E-commerce in Practice: Real Scenarios
To understand what it means to build an e-commerce platform
with an engineering approach, it's worth examining some
scenarios I regularly encounter.
A company selling artisanal products built its online store
with a €79 commercial WooCommerce theme. The theme includes
a homepage slider with animations, a mega-menu with effects,
an AJAX-loading filter system, and a dozen plugins for
accessory features (wishlist, product comparison, multiple
image zoom). The result is a site that weighs over 5MB per
page and takes 5-6 seconds to load on mobile. The company
invests in Google Shopping, but the campaigns' Quality Score
is penalized by the site's slowness, the cost per click
rises, and the cart abandonment rate exceeds 75%.
My intervention starts from the root: I replace the theme
with a custom-developed one, eliminating every non-essential
component. Product images are served in WebP format with
lazy loading, critical CSS is inlined, JavaScript is loaded
only where necessary. The slider is replaced with a static
section that communicates the same message in half the time.
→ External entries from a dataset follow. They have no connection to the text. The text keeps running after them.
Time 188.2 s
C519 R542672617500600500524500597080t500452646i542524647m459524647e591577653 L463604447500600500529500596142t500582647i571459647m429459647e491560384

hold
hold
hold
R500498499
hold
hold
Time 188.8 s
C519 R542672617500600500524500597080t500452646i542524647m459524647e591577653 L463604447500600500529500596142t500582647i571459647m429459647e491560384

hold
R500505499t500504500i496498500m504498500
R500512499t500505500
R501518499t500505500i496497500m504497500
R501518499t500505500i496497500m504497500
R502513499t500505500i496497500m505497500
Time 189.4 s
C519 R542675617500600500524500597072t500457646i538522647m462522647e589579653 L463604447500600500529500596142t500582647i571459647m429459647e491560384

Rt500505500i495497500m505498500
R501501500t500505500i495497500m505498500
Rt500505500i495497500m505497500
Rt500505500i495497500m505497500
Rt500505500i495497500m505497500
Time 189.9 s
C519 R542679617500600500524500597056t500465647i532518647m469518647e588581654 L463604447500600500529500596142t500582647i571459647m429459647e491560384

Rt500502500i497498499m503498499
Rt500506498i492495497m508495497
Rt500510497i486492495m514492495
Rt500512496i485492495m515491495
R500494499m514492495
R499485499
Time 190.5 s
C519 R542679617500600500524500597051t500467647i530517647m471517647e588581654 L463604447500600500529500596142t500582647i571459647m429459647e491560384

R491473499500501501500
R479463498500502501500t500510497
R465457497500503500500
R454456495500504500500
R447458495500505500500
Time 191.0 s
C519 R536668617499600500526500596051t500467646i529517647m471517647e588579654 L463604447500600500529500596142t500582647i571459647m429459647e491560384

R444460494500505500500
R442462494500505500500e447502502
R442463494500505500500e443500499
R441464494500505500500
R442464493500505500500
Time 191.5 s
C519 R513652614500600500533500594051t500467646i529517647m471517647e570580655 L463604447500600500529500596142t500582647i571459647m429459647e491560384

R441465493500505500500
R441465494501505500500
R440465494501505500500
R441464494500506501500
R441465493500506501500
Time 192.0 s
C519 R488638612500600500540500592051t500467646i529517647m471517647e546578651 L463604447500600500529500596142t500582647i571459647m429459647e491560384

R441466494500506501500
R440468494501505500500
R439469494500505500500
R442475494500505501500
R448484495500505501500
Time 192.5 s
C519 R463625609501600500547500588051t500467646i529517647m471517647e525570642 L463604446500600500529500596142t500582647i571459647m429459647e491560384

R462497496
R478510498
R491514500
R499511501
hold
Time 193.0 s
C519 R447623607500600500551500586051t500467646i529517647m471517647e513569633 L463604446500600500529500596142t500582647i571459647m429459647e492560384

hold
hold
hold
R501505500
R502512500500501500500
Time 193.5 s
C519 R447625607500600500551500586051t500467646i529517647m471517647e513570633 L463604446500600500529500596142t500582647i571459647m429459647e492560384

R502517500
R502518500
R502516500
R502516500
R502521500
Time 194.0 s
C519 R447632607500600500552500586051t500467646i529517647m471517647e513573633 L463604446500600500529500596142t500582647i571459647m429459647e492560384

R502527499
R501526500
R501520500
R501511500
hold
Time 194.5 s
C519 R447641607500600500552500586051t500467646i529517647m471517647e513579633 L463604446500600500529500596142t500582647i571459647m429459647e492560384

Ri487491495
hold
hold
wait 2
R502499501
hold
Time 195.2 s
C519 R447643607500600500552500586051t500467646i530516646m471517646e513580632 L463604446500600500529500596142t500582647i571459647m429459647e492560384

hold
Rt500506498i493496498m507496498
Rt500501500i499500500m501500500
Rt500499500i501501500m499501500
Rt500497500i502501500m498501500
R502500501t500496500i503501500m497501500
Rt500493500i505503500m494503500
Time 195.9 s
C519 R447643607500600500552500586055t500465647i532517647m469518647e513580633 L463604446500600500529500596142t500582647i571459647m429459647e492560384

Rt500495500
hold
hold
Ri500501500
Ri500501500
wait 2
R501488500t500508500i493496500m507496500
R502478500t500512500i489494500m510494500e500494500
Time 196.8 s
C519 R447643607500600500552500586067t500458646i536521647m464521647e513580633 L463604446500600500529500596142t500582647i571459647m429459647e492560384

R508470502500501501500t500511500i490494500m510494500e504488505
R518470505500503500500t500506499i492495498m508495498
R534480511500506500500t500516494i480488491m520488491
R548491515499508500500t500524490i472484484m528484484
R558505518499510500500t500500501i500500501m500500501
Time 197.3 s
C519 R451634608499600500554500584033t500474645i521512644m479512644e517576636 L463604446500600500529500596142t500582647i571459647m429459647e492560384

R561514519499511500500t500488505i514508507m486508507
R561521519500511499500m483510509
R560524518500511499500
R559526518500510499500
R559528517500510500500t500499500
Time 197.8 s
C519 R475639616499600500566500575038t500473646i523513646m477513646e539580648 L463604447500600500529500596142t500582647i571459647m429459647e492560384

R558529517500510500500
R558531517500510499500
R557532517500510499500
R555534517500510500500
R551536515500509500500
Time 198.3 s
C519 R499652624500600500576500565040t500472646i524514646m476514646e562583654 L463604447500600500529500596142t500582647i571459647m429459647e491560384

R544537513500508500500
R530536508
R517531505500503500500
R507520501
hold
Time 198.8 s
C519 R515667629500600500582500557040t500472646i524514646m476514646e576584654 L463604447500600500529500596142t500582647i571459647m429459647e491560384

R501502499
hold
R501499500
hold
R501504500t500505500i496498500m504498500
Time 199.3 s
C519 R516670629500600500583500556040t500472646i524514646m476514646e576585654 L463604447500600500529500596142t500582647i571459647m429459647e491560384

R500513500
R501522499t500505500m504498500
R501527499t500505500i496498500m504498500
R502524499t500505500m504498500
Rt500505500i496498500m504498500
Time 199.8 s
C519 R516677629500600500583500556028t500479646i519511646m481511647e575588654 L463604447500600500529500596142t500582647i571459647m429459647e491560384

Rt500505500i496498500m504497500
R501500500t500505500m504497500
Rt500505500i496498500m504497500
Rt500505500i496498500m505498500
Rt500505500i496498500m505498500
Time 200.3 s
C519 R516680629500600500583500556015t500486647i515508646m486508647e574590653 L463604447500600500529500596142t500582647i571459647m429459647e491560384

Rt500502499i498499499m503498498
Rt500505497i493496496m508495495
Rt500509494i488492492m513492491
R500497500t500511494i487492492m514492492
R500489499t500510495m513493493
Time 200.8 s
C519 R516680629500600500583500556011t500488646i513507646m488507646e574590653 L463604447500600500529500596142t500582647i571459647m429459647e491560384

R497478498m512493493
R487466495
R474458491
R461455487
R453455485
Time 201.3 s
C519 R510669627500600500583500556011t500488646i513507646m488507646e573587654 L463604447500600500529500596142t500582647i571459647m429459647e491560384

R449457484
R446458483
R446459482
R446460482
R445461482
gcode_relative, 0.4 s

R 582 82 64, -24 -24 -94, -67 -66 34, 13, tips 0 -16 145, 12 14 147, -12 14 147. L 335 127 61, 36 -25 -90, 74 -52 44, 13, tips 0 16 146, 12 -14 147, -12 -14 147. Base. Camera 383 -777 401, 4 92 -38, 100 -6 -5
The result is a Largest Contentful Paint under 2 seconds, a
fluid mobile experience, and a campaign Quality Score that
immediately improves. But the work doesn't end here: I
redesign the checkout reducing the steps from four to two,
add guest checkout (many users abandon when asked to
register), and implement an automated abandoned cart
recovery email sequence that starts 30 minutes after
abandonment. The combined impact — a faster site, a more
fluid checkout, automatic recovery — can generate a
significant increase in the conversion rate.
Another frequent scenario involves the disconnection between
e-commerce and ERP. A company with a 300-product catalog
manages WooCommerce orders manually: an operator checks the
panel multiple times a day, transcribes orders into the ERP,
checks inventory, issues the invoice, and updates the order
status on the site. This process takes about 2 hours a day
and inevitably introduces errors — a product sold but out of
stock in the warehouse generates a negative customer
experience that no marketing campaign can compensate for.
The integration I implement connects WooCommerce to the ERP
via REST APIs or webhooks. When an order is placed on the
site, the data is sent to the ERP in real-time: the record
is created, inventory is decremented, the invoice is
automatically generated and sent to the customer. If a
product drops below the minimum threshold, the site
automatically marks it as "limited availability" or hides it
from the catalog. The operator no longer transcribes
anything — they supervise an automated process, intervening
only on exceptions. The time saved is reinvested in customer
service and growth strategy.
For companies selling services or digital products, SureCart
opens different scenarios. Consider a professional offering
consulting at three complexity levels, with the possibility
of purchasing single sessions or 5- and 10-meeting packages.
With WooCommerce, this setup requires plugins for variable
products, for bundle packages, for appointment management,
and for recurring payments — four plugins that must
communicate with each other and weigh down the site. With
SureCart, the same configuration is managed natively:
products with variants, bump offers at checkout to suggest
the 10-session package, recurring payment for monthly
subscriptions, and calendar integration for automatic
booking. All with practically zero impact on site
performance, because SureCart manages the transactional
logic on a separate infrastructure.
E-commerce SEO deserves a dedicated deep dive. A common
mistake is treating product pages as simple "pages" and
applying traditional SEO techniques. In reality, optimizing
an online catalog has its own rules. Every product variant
(size, color, material) can generate a separate URL that
Google indexes as duplicate content, diluting the main
page's authority. Navigation filters create exponential
combinations of parametric URLs that consume Crawl Budget
without adding value. Catalog pagination pages fragment
category authority. My approach systematically manages every
aspect: canonical tags on variants, noindex on non-strategic
filters, optimized pagination, and categories structured as
real content pages with original text, not just simple
product grids. The result is a catalog that Google can
understand and effectively rank for transactional keywords —
the ones that bring users ready to buy.